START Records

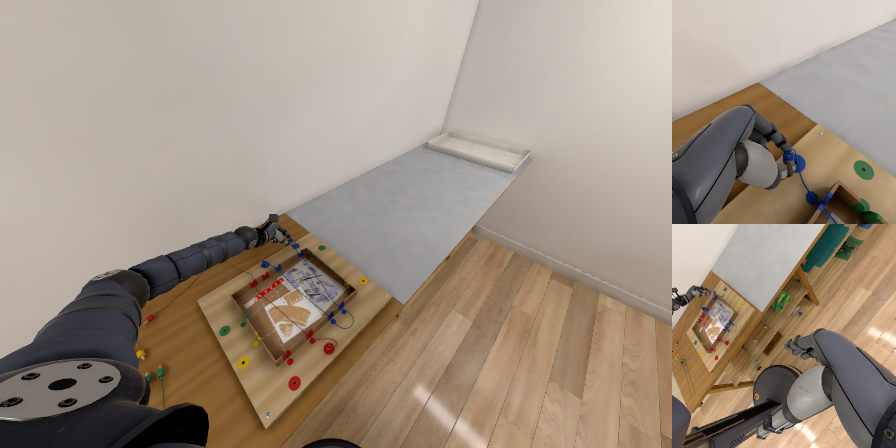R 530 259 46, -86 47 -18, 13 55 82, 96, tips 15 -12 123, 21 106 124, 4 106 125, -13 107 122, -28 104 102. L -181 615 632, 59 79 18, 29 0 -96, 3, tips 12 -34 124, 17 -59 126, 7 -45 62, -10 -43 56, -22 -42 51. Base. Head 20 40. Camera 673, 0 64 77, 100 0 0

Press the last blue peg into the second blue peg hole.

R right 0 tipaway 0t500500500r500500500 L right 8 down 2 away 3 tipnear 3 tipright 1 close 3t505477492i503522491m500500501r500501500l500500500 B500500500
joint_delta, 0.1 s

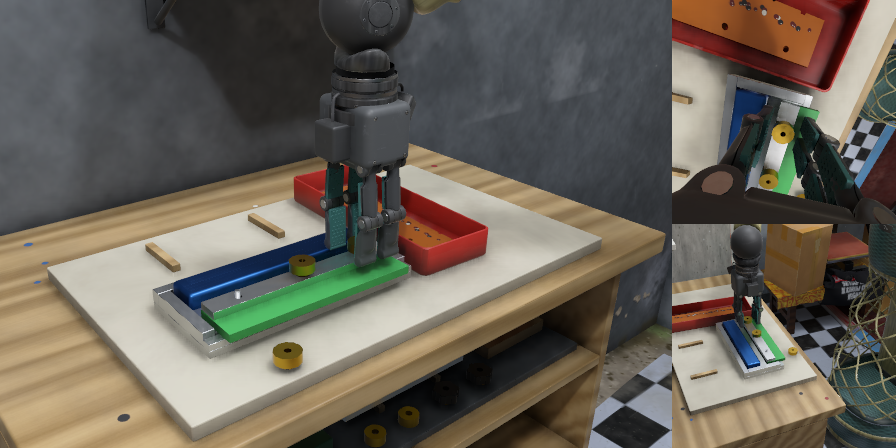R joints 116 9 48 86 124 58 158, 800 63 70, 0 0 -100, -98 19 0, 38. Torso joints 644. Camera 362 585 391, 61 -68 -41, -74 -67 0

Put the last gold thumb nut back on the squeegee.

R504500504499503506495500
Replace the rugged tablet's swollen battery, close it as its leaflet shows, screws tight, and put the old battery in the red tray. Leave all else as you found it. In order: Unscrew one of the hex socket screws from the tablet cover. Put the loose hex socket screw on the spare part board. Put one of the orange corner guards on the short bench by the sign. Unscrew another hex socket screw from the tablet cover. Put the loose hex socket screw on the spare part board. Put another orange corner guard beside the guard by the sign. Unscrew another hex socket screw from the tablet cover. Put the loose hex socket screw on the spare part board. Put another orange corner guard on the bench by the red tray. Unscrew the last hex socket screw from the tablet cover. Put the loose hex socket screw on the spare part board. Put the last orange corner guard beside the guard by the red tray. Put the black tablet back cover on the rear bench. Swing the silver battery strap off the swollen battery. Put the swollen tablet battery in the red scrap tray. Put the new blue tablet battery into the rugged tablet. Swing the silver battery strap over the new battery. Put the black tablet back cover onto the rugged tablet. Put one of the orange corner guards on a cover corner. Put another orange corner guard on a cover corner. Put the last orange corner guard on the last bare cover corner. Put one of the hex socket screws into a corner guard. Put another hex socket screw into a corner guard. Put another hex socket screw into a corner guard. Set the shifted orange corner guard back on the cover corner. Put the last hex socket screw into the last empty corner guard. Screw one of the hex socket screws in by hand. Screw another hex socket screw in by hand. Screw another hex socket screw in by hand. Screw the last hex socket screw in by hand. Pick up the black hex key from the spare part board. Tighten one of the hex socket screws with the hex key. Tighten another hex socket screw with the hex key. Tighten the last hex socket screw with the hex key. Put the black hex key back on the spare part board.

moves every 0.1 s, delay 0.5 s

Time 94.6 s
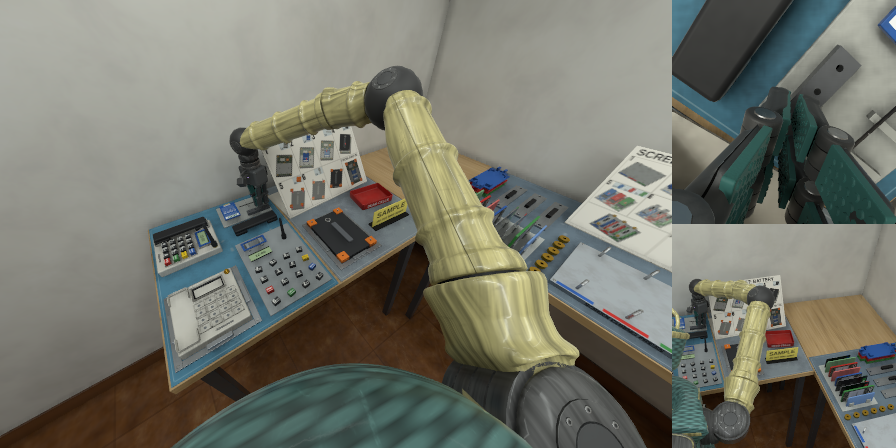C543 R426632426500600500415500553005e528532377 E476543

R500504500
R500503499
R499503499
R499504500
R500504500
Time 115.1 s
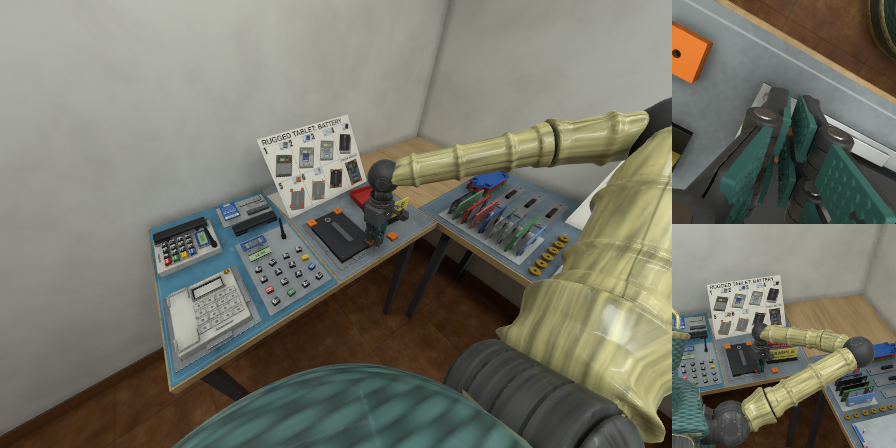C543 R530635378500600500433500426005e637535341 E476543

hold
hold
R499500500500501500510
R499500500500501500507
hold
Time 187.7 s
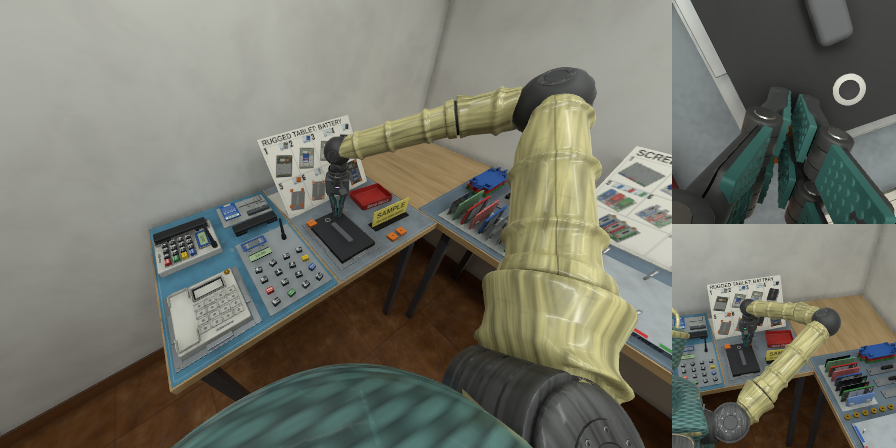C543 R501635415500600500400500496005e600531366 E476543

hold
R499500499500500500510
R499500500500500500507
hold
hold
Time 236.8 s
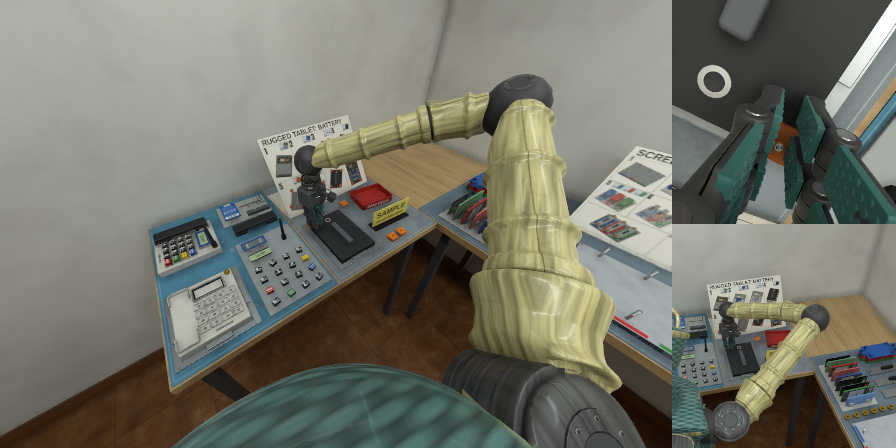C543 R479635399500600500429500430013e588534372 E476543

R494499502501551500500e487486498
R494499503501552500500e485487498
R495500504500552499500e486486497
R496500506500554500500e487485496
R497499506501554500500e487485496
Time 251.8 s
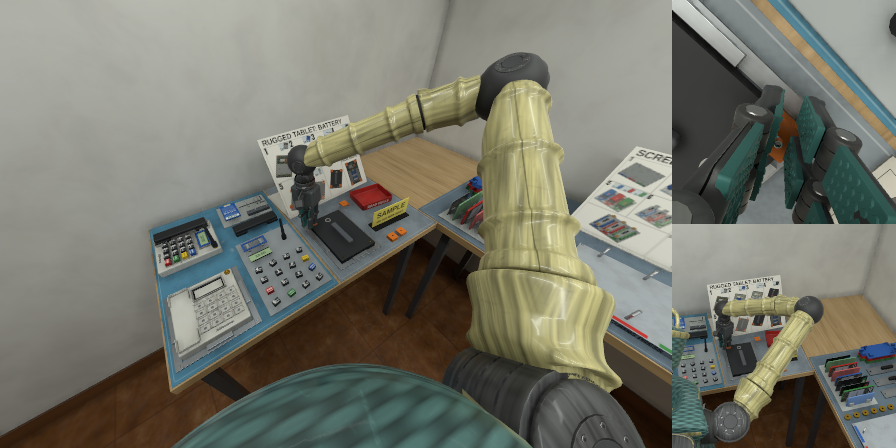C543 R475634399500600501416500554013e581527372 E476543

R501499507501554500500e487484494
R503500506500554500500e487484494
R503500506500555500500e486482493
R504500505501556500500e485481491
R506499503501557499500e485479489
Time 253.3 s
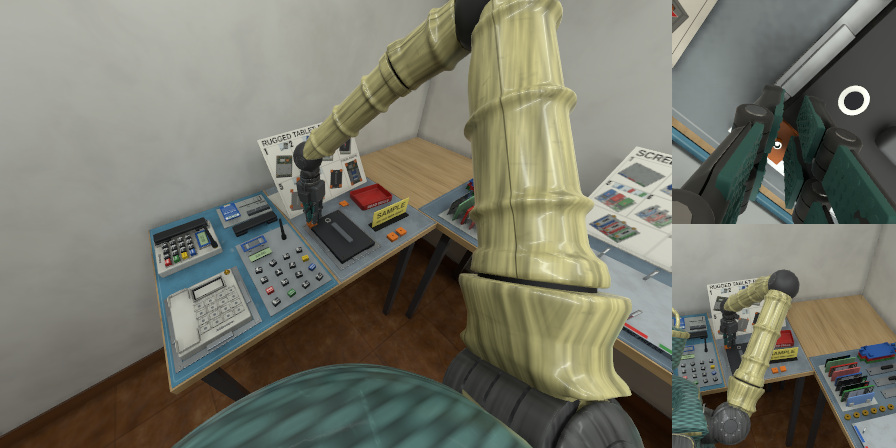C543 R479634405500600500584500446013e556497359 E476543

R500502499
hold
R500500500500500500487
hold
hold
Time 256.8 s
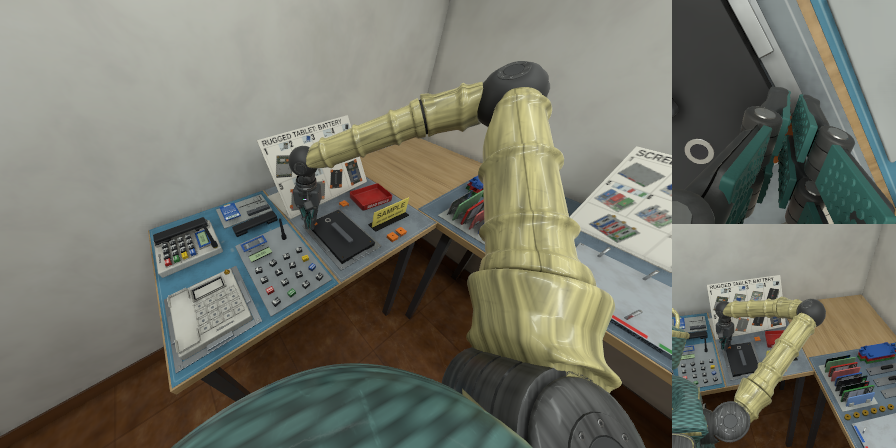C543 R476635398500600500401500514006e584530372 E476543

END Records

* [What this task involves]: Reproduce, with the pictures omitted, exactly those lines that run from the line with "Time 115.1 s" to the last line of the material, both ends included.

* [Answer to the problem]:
Time 115.1 s
C543 R530635378500600500433500426005e637535341 E476543

hold
hold
R499500500500501500510
R499500500500501500507
hold
Time 187.7 s
C543 R501635415500600500400500496005e600531366 E476543

hold
R499500499500500500510
R499500500500500500507
hold
hold
Time 236.8 s
C543 R479635399500600500429500430013e588534372 E476543

R494499502501551500500e487486498
R494499503501552500500e485487498
R495500504500552499500e486486497
R496500506500554500500e487485496
R497499506501554500500e487485496
Time 251.8 s
C543 R475634399500600501416500554013e581527372 E476543

R501499507501554500500e487484494
R503500506500554500500e487484494
R503500506500555500500e486482493
R504500505501556500500e485481491
R506499503501557499500e485479489
Time 253.3 s
C543 R479634405500600500584500446013e556497359 E476543

R500502499
hold
R500500500500500500487
hold
hold
Time 256.8 s
C543 R476635398500600500401500514006e584530372 E476543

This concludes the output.